Thursday 18 July 2013

Sketches From Spain or The Iberian Incident - Fig, 2013

As I awoke one morning from uneasy dreams I found my passport photo transformed into a gigantic blur. Some damn fool had spilt a glass of water over it during the night: almost certainly me. I do not ordinarily resemble the protagonist from Mel Gibson’s The Man Without a Face, and with a flight back from Spain in the evening, this development was worrying. Once what was euphemistically termed the ‘Bolshoi solution’ was discarded - the only acid left in the villa by this point taking the form of a lemon wedge - I was left with little option but to try and bluff my way through.

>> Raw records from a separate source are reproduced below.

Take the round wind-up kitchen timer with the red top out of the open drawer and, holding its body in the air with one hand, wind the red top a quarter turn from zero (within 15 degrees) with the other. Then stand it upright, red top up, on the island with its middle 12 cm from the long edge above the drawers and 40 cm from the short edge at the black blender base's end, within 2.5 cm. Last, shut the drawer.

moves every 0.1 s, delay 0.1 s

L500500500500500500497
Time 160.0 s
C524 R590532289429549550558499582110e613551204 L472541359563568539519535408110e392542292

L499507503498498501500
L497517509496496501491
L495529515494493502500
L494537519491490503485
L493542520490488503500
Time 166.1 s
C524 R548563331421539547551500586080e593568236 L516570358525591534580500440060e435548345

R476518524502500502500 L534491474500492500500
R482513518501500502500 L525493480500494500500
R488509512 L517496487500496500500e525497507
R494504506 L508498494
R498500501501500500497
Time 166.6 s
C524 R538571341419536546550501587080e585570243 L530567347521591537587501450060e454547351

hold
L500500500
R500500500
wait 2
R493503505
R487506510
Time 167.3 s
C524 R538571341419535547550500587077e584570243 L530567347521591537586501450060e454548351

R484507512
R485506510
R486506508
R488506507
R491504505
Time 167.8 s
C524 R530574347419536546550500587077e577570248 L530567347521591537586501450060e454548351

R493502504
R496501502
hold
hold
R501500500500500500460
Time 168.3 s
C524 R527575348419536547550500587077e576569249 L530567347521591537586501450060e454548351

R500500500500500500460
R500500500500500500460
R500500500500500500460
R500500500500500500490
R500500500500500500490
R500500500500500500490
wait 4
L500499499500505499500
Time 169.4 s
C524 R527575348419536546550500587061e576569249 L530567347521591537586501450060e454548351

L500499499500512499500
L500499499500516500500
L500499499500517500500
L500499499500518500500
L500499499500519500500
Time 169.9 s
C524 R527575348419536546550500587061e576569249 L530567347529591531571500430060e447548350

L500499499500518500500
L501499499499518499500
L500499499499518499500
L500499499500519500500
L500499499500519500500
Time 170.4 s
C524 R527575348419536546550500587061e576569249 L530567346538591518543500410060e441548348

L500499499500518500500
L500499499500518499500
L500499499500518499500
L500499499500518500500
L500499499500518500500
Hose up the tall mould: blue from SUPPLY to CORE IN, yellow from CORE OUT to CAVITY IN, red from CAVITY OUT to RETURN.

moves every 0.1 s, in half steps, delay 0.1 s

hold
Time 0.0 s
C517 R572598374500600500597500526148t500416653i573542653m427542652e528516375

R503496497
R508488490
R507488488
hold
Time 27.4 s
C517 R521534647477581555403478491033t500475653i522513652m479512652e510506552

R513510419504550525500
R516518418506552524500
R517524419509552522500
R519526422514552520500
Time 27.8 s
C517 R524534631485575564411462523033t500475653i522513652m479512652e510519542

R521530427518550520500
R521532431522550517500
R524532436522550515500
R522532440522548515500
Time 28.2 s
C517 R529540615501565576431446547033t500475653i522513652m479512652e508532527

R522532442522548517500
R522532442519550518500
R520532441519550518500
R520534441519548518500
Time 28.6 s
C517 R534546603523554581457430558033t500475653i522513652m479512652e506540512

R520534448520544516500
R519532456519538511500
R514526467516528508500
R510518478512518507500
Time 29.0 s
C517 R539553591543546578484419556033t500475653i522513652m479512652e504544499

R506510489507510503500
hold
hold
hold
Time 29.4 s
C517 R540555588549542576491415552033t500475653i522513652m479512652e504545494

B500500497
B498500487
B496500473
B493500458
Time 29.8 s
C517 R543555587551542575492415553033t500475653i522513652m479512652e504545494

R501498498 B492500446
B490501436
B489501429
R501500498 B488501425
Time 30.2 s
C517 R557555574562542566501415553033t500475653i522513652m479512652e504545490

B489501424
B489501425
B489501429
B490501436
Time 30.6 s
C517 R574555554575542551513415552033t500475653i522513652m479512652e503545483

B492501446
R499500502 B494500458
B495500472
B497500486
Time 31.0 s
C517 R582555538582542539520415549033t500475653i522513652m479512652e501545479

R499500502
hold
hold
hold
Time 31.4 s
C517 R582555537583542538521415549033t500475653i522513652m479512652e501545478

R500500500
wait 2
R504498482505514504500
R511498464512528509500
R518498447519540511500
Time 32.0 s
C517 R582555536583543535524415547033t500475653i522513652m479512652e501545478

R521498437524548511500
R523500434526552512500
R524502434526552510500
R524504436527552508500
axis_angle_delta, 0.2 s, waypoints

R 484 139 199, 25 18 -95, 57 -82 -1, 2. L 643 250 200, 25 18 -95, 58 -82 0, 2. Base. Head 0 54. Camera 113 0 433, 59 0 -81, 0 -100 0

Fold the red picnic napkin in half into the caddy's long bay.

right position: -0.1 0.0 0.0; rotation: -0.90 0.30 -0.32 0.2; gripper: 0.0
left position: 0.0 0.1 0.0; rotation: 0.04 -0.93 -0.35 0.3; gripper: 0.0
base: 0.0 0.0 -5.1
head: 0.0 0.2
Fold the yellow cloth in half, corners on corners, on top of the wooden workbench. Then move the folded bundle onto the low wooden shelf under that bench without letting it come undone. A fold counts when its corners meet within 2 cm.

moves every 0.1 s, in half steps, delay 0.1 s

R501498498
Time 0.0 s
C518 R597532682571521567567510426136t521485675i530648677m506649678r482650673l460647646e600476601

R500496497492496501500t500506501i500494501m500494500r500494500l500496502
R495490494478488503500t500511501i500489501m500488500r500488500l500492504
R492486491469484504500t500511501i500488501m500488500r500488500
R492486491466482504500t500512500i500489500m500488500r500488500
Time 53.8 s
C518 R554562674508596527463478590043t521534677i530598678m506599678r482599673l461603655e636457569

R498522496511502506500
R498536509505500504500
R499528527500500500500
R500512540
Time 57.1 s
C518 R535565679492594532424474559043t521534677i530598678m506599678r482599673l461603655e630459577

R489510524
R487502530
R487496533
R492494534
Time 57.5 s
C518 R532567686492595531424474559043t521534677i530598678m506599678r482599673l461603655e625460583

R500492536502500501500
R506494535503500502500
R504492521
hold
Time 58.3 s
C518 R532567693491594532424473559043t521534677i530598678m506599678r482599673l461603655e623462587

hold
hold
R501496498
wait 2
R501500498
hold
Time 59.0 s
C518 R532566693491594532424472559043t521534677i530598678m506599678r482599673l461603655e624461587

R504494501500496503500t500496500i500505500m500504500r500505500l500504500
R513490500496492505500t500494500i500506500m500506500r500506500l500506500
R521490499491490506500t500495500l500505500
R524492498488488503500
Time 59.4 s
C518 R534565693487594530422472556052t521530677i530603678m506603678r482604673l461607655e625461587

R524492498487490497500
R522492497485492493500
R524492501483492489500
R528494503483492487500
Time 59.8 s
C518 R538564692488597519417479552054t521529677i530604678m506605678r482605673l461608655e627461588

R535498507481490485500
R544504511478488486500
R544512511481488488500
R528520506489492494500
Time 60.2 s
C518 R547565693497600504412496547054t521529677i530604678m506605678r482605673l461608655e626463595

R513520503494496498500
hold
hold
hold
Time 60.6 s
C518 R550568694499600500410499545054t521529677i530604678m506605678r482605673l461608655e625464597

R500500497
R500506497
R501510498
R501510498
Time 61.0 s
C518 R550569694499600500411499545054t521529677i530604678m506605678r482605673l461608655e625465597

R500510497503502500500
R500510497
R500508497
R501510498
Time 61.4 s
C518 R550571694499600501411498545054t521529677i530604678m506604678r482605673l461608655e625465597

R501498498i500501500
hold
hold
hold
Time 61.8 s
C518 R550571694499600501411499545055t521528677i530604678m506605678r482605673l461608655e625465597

I did briefly consider a trip to the British consulate, but given that we were in Alicanté - essentially Blackpool en mar - it wasn’t that tantalising a prospect. The overworked FCO young guns who’d dreamt of Baghdad and had been posted to Benidorm probably had enough to be getting on with ministering to Darren from Basildon, the cock and balls sunburnt into his forehead contravening Monarch Airlines’ passenger charter and so precluding him from flying. Anyway, there wasn’t time.

Reassurances, running the gamut from outright, bilious sarcasm to dreamy platitudes, were no good to me, as the one member of our party who’d been barred from a flight due to a mutilated passport wouldn’t say anything at all. There was nothing to do but numb the worries with under-spiced paella and over-iced beers until the airport beckoned. 

Without proper documentation an airport ceases to be a source of boredom or excitement and morphs into a highly productive, expertly managed paranoia factory. Everything was suddenly absolutely terrifying. Cheerful Valencian security personnel, who on a day when I possessed bona fide documentation would have reminded me of plump, cherubic Arsenal playmaker Santi Cazorla, took on the appearance of the Turkish prison staff in Midnight Express. They knew what I was about. I was a man pretending to have a face. Lacking the native command of Spanish to summarise the plot of Dorian Gray, I was lost.


Having cleared the first security hurdle thanks to sheer blind luck, the pressure built as two hundred of Essex’s best and I queued to board the Ryanair flight to Stansted. There was to be no neglecting to check the passport this time. Sweat was pouring down my homely southern brow and my sunburnt temples were glowing like 
ruby red like the finest Sevillan jamón ibérico - I’ve looked better. I reached the front. The Spanish inquisition began - it turns out one can predict it. ‘Passport?’ demanded the stern slab of Spanish olive tree in front of me. I mumbled pathetically, something about growing into my looks, and dangled the accursed document with all the élan of a sixteen year-old flashing his knock-off European Driving Permit in Spar. Reader, I fooled him. I was through, and, conscious all the while of a last ditch subterfuge à la The Great Escape, I reverently boarded O’Leary’s yellow and blue temple to airline deregulation.

‘Tougher checks mean longer queues’ bellowed the UK Border Agency’s posters upon arrival in Stansted. The deal wasn’t quite done yet. By now adept at hoodwinking addled-minded border staff though, I proceeded serenely through the Border and customs in a scene reminiscent of Catch Me If You Can, although instead of a leggy PanAm stewardess on each arm I was accompanied only by sunburnt men in England shirts. 

Ronnie Biggs’s stated reason for leaving exile in Brazil and returning to the UK to face his prison sentence was his desire to ‘walk into a Margate pub as an Englishman and buy a pint of bitter.’ After my similar period on the lam I settled for an airport Costa Coffee and a macchiato, but the parallels are self-evident. I had stolen myself home from the continent. The Great Spain Robbery was complete. 

Postscript:
In an apparently unrelated announcement three days later, Home Secretary Theresa May told the Commons that she was scrapping the UK Border Agency. 

UKIP’s election manifesto contains a plank stating that, ‘As a member of the EU, Britain has lost control of her borders.’


A replacement passport costs £72.50.